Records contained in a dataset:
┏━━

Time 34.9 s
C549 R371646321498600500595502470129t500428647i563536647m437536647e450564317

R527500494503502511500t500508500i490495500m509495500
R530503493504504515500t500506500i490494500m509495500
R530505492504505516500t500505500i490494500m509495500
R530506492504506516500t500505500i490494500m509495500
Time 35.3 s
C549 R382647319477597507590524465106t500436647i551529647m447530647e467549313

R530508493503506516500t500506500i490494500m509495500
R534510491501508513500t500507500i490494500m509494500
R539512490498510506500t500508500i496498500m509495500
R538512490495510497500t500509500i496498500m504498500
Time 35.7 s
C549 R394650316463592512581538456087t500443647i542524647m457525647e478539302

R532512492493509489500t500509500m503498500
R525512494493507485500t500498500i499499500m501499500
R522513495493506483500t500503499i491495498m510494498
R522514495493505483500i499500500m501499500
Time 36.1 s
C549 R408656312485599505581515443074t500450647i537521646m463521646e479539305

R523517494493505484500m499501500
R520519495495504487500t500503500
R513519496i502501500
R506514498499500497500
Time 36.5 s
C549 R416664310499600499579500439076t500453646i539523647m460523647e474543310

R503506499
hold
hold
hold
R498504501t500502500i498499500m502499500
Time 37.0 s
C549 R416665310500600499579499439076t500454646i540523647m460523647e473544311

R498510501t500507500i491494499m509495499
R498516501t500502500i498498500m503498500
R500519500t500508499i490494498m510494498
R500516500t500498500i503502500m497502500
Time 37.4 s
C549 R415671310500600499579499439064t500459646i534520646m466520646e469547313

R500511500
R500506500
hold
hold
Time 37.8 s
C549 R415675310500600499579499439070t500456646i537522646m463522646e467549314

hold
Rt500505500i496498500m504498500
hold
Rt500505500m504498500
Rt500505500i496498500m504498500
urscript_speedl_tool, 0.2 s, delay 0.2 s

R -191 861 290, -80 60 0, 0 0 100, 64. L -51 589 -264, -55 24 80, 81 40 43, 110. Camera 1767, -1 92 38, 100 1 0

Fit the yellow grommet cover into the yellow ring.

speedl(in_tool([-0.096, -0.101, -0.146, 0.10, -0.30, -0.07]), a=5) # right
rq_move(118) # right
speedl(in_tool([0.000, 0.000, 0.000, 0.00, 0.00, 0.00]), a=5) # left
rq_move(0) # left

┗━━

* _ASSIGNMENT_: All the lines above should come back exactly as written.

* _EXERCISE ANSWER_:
Time 34.9 s
C549 R371646321498600500595502470129t500428647i563536647m437536647e450564317

R527500494503502511500t500508500i490495500m509495500
R530503493504504515500t500506500i490494500m509495500
R530505492504505516500t500505500i490494500m509495500
R530506492504506516500t500505500i490494500m509495500
Time 35.3 s
C549 R382647319477597507590524465106t500436647i551529647m447530647e467549313

R530508493503506516500t500506500i490494500m509495500
R534510491501508513500t500507500i490494500m509494500
R539512490498510506500t500508500i496498500m509495500
R538512490495510497500t500509500i496498500m504498500
Time 35.7 s
C549 R394650316463592512581538456087t500443647i542524647m457525647e478539302

R532512492493509489500t500509500m503498500
R525512494493507485500t500498500i499499500m501499500
R522513495493506483500t500503499i491495498m510494498
R522514495493505483500i499500500m501499500
Time 36.1 s
C549 R408656312485599505581515443074t500450647i537521646m463521646e479539305

R523517494493505484500m499501500
R520519495495504487500t500503500
R513519496i502501500
R506514498499500497500
Time 36.5 s
C549 R416664310499600499579500439076t500453646i539523647m460523647e474543310

R503506499
hold
hold
hold
R498504501t500502500i498499500m502499500
Time 37.0 s
C549 R416665310500600499579499439076t500454646i540523647m460523647e473544311

R498510501t500507500i491494499m509495499
R498516501t500502500i498498500m503498500
R500519500t500508499i490494498m510494498
R500516500t500498500i503502500m497502500
Time 37.4 s
C549 R415671310500600499579499439064t500459646i534520646m466520646e469547313

R500511500
R500506500
hold
hold
Time 37.8 s
C549 R415675310500600499579499439070t500456646i537522646m463522646e467549314

hold
Rt500505500i496498500m504498500
hold
Rt500505500m504498500
Rt500505500i496498500m504498500
urscript_speedl_tool, 0.2 s, delay 0.2 s

R -191 861 290, -80 60 0, 0 0 100, 64. L -51 589 -264, -55 24 80, 81 40 43, 110. Camera 1767, -1 92 38, 100 1 0

Fit the yellow grommet cover into the yellow ring.

speedl(in_tool([-0.096, -0.101, -0.146, 0.10, -0.30, -0.07]), a=5) # right
rq_move(118) # right
speedl(in_tool([0.000, 0.000, 0.000, 0.00, 0.00, 0.00]), a=5) # left
rq_move(0) # left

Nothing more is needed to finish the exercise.